Repare que a tabela é percorrida utilizando-se um cursor. Toda vez que um registro atende uma condição, um contador é incrementado e seu valor atual é persistido no respectivo registro.
use tempDB go set nocount on declare @line int = 0; declare @id int = null declare @typeID int = null declare cursorProcesso cursor for select A.id, A.typeID from dbo.ProcessoDemorado as A order by A.orderDate, A.value, A.typeID, A.id open cursorProcesso fetch cursorProcesso into @id, @typeID while @@fetch_status = 0 begin if @typeID not in (1, 2) set @line = @line + 1 update dbo.ProcessoDemorado set line = @line where id = @id fetch cursorProcesso into @id, @typeID end close cursorProcesso deallocate cursorProcesso
O problema aqui não é infraestrutura subdimensionada, tampouco índices mal definidos. De fato, a “dor” é a adoção de uma feature e abordagem inadequada para a implementação desse tipo de solução.
O código procedural, exposto no exemplo, seria razoável rodando no servidor da aplicação, escrito em uma linguagem como C#. Entretanto, é ineficiente em um banco de dados, onde é mais apropriado tratar o dado em blocos (set-based)
Melhorando a performance de cursores
Nossa recomendação padrão é evitar utilizar cursores. Entretanto, se eles forem indispensáveis, considere declará-los como fast_forward.
declare cursorProcesso cursor local fast_forward
Declarar o cursor assim, não faz milagres, mas pode promover ganhos interessantes. Para saber mais, consulte o estudo de Aaron Bertrand sobre esse tema.
A solução
Resolvemos o problema substituindo a lógica procedural por outra utilizando blocos (set-based).
use tempDB go set nocount on update A set A.line = B.line from dbo.ProcessoDemorado as A inner join ( select A.id, A.rowNumber - A.eventChange as line from ( select A.ID, sum(iif(A.typeID not in (1, 2), 0, 1)) over (order by A.orderDate, A.value, A.typeID, A.id rows between unbounded preceding and current row) as eventChange, row_number() over(order by A.orderDate, A.value, A.typeID, A.id) as rowNumber from dbo.ProcessoDemorado as A ) as A ) as B on A.ID = B.ID
Esta consulta consome apenas 2 segundos (um ganho de mais de 10 vezes).
Conclusão e recomendações
No cenário real, a modificação seguindo os padrões que indicamos reduziu o tempo de processamento de 12 horas para apenas 5 minutos.

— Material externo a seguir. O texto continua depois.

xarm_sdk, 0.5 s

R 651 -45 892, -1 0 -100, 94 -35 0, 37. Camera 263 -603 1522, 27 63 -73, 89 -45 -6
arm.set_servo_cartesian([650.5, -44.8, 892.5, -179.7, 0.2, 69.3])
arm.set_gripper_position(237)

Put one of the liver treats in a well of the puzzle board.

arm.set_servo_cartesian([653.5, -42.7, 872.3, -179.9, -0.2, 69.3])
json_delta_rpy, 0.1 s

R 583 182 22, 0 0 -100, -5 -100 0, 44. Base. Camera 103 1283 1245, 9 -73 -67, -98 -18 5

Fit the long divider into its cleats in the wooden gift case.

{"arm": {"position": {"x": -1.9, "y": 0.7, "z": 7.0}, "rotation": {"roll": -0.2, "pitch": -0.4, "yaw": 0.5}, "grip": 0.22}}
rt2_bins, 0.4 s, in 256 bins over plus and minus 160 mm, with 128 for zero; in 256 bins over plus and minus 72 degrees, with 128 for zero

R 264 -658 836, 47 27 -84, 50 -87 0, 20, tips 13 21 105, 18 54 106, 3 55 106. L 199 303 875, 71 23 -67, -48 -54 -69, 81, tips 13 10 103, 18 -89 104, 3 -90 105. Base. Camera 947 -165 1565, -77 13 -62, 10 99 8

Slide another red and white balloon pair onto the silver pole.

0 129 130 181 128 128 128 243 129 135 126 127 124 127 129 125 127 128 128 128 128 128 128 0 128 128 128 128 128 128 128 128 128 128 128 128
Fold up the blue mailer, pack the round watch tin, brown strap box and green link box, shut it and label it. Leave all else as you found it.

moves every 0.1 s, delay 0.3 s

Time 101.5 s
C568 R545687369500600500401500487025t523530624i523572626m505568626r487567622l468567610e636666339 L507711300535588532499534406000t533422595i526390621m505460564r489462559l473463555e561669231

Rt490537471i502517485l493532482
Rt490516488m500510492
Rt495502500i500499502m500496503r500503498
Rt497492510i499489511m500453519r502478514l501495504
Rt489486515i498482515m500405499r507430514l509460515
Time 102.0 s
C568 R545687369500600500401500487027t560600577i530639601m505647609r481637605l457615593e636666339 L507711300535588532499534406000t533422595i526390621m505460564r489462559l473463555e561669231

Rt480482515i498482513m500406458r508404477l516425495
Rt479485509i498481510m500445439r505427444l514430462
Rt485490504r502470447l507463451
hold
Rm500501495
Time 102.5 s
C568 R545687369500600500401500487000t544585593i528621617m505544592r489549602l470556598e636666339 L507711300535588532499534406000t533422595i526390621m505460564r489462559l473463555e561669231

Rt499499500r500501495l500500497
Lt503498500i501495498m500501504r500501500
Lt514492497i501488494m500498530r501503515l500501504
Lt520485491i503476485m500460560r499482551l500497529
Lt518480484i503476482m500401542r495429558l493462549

Os ganhos foram notáveis tanto para quem utiliza o sistema como para quem o mantém, afinal, além do ganho de tempo de processamento, também houve economia de CPU e memória.
Ao otimizar consultas em SQL, muitas vezes é necessário mais do que “melhorar o código”. Muitas vezes, a abordagem inteira está incorreta, logo, é necessário uma reescrita completa.
Técnicas comuns e que funcionam bem para o desenvolvimento de aplicações não são necessariamente boas para bancos de dados. Na verdade, o código que melhoramos aqui foi claramente escrito por um programador de aplicações. Considerando que o banco de dados tem grande impacto na performance, é essencial estudar seu funcionamento, para fazer uso mais apropriado de seus recursos.
Como dissemos, utilizar os recursos certos, do jeito certo, de qualquer tecnologia é determinante para a boa performance de uma aplicação. Usar o banco de dados da maneira errada geralmente implica em problemas desagradáveis que poderiam ser evitados. Antes de botar a culpa no banco, use-o direito!